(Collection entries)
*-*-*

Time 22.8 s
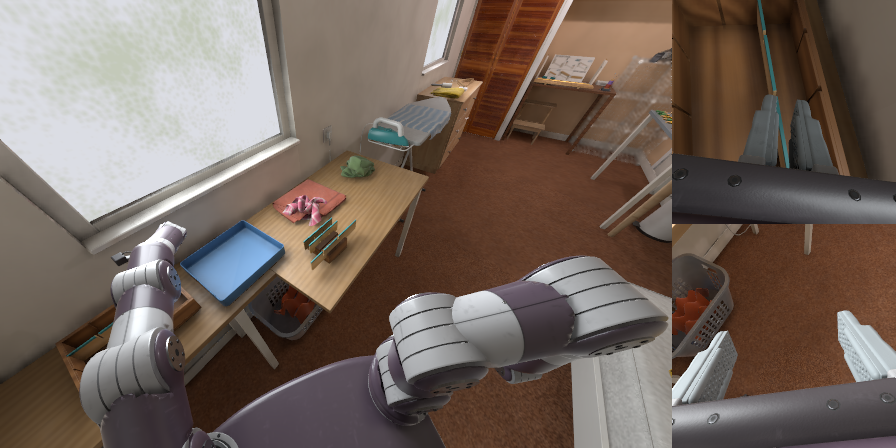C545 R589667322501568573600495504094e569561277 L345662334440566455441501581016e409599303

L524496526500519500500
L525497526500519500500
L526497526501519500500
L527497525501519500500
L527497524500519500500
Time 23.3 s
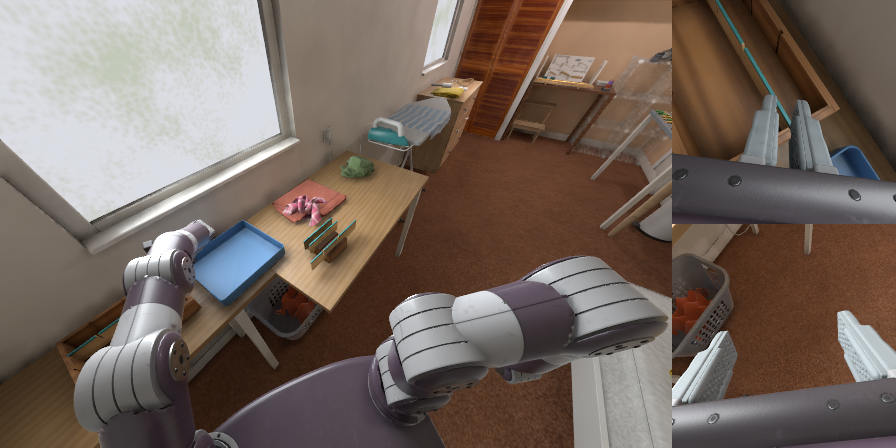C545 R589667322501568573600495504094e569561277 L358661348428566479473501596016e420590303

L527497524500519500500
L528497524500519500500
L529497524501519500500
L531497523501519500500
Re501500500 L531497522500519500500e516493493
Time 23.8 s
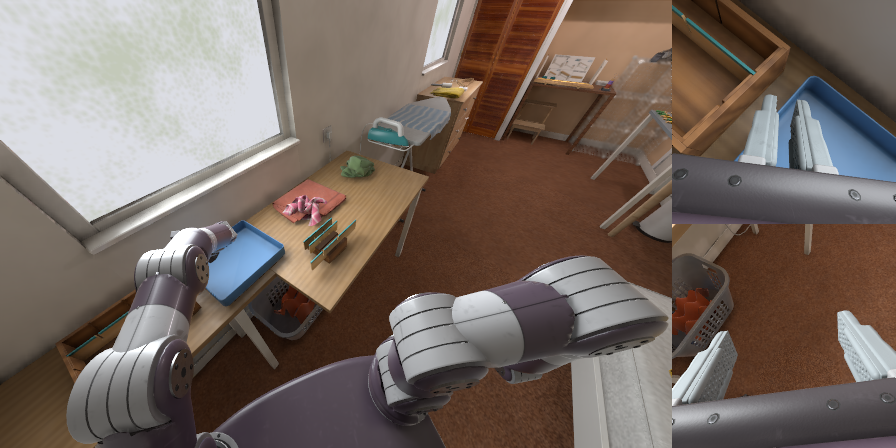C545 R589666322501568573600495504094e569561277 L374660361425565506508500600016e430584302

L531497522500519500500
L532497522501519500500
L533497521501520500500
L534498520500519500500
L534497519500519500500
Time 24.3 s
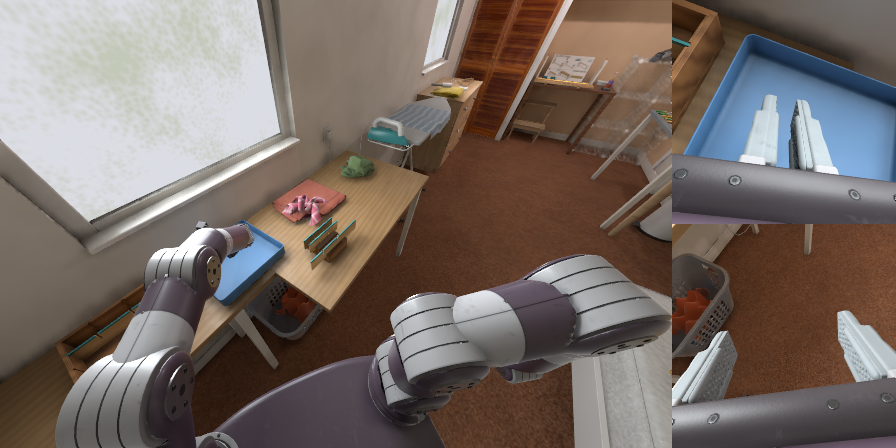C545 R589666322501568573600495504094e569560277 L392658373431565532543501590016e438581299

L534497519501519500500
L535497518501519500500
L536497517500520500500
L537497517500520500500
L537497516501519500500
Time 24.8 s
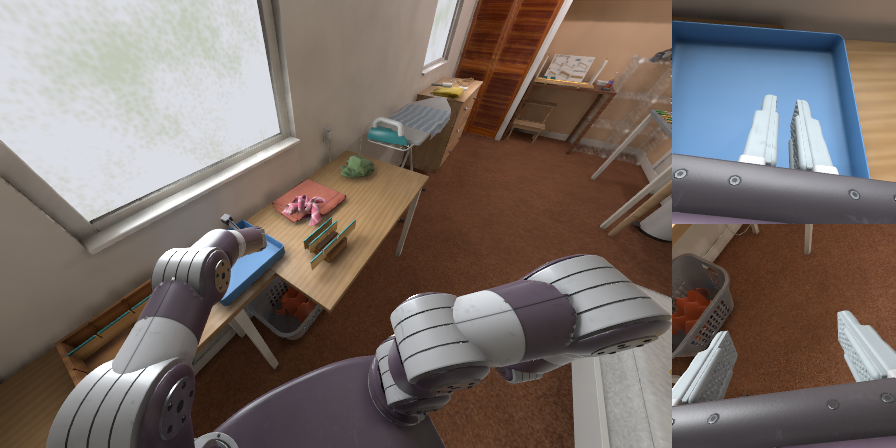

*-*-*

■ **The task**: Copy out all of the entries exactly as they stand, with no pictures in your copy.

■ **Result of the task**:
Time 22.8 s
C545 R589667322501568573600495504094e569561277 L345662334440566455441501581016e409599303

L524496526500519500500
L525497526500519500500
L526497526501519500500
L527497525501519500500
L527497524500519500500
Time 23.3 s
C545 R589667322501568573600495504094e569561277 L358661348428566479473501596016e420590303

L527497524500519500500
L528497524500519500500
L529497524501519500500
L531497523501519500500
Re501500500 L531497522500519500500e516493493
Time 23.8 s
C545 R589666322501568573600495504094e569561277 L374660361425565506508500600016e430584302

L531497522500519500500
L532497522501519500500
L533497521501520500500
L534498520500519500500
L534497519500519500500
Time 24.3 s
C545 R589666322501568573600495504094e569560277 L392658373431565532543501590016e438581299

L534497519501519500500
L535497518501519500500
L536497517500520500500
L537497517500520500500
L537497516501519500500
Time 24.8 s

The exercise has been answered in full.